Solvent molecules can easily alter the energy of the outermost electrons of an organic solute affecting the coloring of the solution, i. e. solvatochromism. Less obvious is the effect that solvation can have on the energy of the innermost electrons, the ones which are more tightly bound to the nuclei.
A recent study, performed on melamine in aqueous solution, revealed that the impact of the solvent on the inner electrons strongly depends on the nature of the chemical site where the electrons are located and if the site is involved in specific intermolecular interactions.
The energy of the inner electrons (commonly defined as binding energy, BE, the potential energy experienced by the electron in presence of a nucleus) is known to be the “fingerprint” of each element and of its chemical state (i.e. oxidation state). Hence, any variation in binding energy is indicative of a chemical change and can be exploited to shed light on many chemical processes. For instance, catalytic reactions are always more often investigated by means of X-ray Photoemission Spectroscopy (XPS). The technique, indeed, allows to measure the electrons binding energy of the catalyst -before, after and even during the reaction- with the possibility to identify the catalyst active sites and the reaction intermediates.
In this context, a team of scientists (University of Rome, University of Padova, Italy; Ruđer Bošković Institute, Croatia) chose to investigate how the electrons BEs of an organo-photocatalyst are affected by its interaction with water. The photocatalyst under investigation is the melamine molecule (triamino-s-triazine C3H6N6, see Figure 1), a compound that contains several nitrogen atoms, that is potentially suited to produce H2 from water under UV-visible light irradiation. According to theoretical investigations, upon photon-excitation, a proton-coupled electron transfer (PCET) occurs from the H-bonded water molecule to the C3N3 cycle, splitting the water in the OH radical and the H atom, the latter being bound to the triazine-N (N=C). An unambiguous way to identify such chemical species, and then to support the reaction mechanism, would be to monitor the BE variations of the N electrons in the melamine molecule before, during and after light illumination.

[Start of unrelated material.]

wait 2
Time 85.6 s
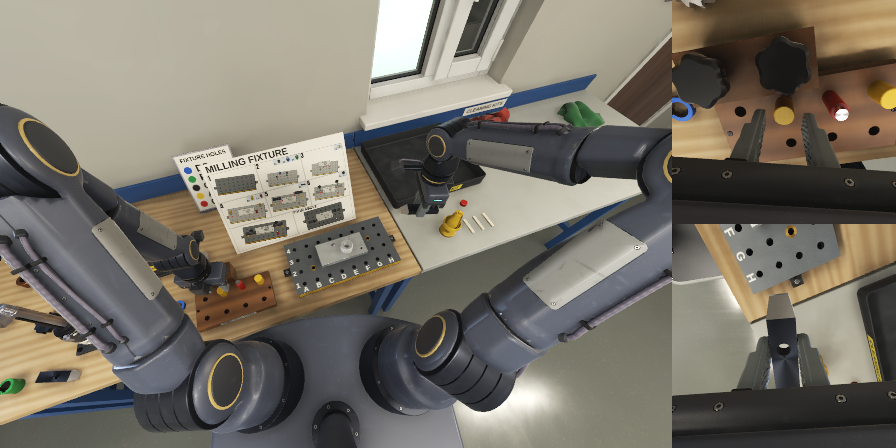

With the perspective to explore the overall reaction pathway, the research team exploited the XPS m-liquid jet technique available at the PLEIADES beamline to get the binding energy fingerprint of the nitrogen electrons in the melamine molecule, in the pre-reaction condition, i.e. in aqueous solution.
In order to rationalize the experimental findings, the scientists performed a two-step computational study. Firstly, classical metadynamics simulations were used to explore how melamine self-associate in aqueous solution and to identify a few basic dimeric configurations adopted by the molecule: by stacking (π-π interactions) and/or H-bonding interactions.
Figure 1:
Left: center, image of the µ-liquid jet on the PLEIADES beamline. Top: XPS spectrum of melamine nitrogen electrons measured using the µ-liquid jet; peaks relating to the N of fully or partially solvated amine groups (NH2), and to the N of the triazine ring (N=C), are shown. Bottom: Schematic diagram of solvated melamine molecules, which are either stacked ("π-stacked") or hydrogen-bonded.
Right: Simulated XPS spectra of nitrogen electrons for both types of structure (red for stacked, blue for H-bonded molecules), in gas phase and in solution.
Within the second approach, XPS spectra of the melamine N electrons were computed for both the gas-phase and solvated dimers previously identified. In this way, the effect of solvation on each type of N-functional group (-NH2, N=C) could be analyzed. Pure π-stacked dimers show spectra almost identical to that of the monomer, where the chemical shift between the amino-N (NH2) and the triazine-N (N=C) energy levels notably decreases from ∼1.5 eV in the gas phase to ∼1.0 eV in solution (right-hand side of Figure 1). A more detailed analysis reveals that upon solvation, both energy levels shift to lower BEs, but the amino-N level shifts significantly more with respect to the triazine-N one (left-side hand of Figure 2).
Regarding H-bonded structures, the gas-phase spectra are sensibly different from those of pure π-stacked dimers (right-hand side of Figure 1). Surprisingly, the solvation suppresses all of the non-equivalences due to the H-bonds yielding similar XPS spectra for all dimers (right-hand side of Figure 1/Figure 2), matching very well the experimental spectra.
Figure 2:
Binding energy diagrams for N electrons inside the melamine dimers, in the gas phase (left-hand side of each diagram) and in solution (right-end side of the diagram):
- Left: in π-stacked melamine dimers π
- Right: in H-bonded melamine dimers. “NH2-Hb”: NH2 group engaged in hydrogen bonding; “NH2-nHb”: not engaged in hydrogen bonding.
The results of this work show that solvation of melamine in water impacts more on the energy of the inner electrons located on the amino-N respect to those of the triazine-N. However, if the amino-N is involved in intermolecular H-bonding interactions, the impact of the solvent is reduced compared to the non-interacting configuration.